The Stacker-16 Homebrew CPU Project

by commodorejohn


Quite a few years ago, I discovered Bill Buzbee's Magic-1 homebrew computer while browsing around the vintage-computer web. I was instantly hooked on the idea of constructing my own discrete-logic computer with my own bespoke architecture, because I'm weird like that (but evidently not alone, if the Homebrew CPU webring is any indication.) Life and a million other hobby projects (and my lack of knowledge in the field of low-level electronics) got in the way of seriously pursuing this at the time - but that didn't stop me from doing a lot of idle "sketching" of ideas for such a project in the interim.

I toyed with a number of different core concepts over the years, but one that I kept coming back to was stack machines - mostly for the novelty factor (outside of virtual-machine interpreters and a few specialty embedded microprocessors, largely the domain of a few vintage mainframe/minicomputer architectures,) but also because it greatly simplifies instruction decoding (since all the arguments are located in fixed positions relative to the stack pointer.)

Even that basic idea went through a lot of re-thinking before I finally got down to something approaching satisfactory, though; the initial attempts were all much too high-level to be doable in hardware, by an amateur.
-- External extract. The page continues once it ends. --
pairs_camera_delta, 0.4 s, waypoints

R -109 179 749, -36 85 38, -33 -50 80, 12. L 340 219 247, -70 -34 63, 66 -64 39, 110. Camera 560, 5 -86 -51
It wasn't until I happened to start dabbling with assembly language on the PDP-8 and reading up on the DG Nova that I came to understand how many common operations in fancier architectures can be synthesized from simpler ones. This was the last key "piece" I needed in deciding on a direction; a simpler design is easier to implement, but can still be reasonably feature-complete.

(Case in point: there is no subtract instruction on the PDP-8. This is because it already has instructions for ones-complement and increment - which, combined, give the twos-complement a.k.a. negation - and addition, and adding the negative of a number is the same thing as subtracting it. Convoluted? A tad. But does it simplify the hardware? You bet it does.)

After a couple more re-thinks and revisions, I've finally arrived at what I consider a reasonably complete and satisfactory basic architecture. There's a long way to go yet before this thing lives and breathes in hardware, but I want to put this up for public perusal anyway as a sort of journal and project documentation. I'm already much of the way through developing a simulator which will allow me to try it out as a platform for coding; once I've gotten that done, I'm going to need to do a lot of brushing up on the topic of low-level electronics, as well as a bit more on the nitty-gritty of ground-up computer architecture. But for now, I'm going to document the architecture as it appears to the programmer.

Architecture Overview

Stacker-16 (as I'm calling it unless I think of a better name) is, as you might guess, a 16-bit stack-oriented design. It is a Von Neumann architecture (instructions and data occupy the same address space) and memory is byte-addressed, little-endian; all instructions are word-sized. I/O devices are memory-mapped.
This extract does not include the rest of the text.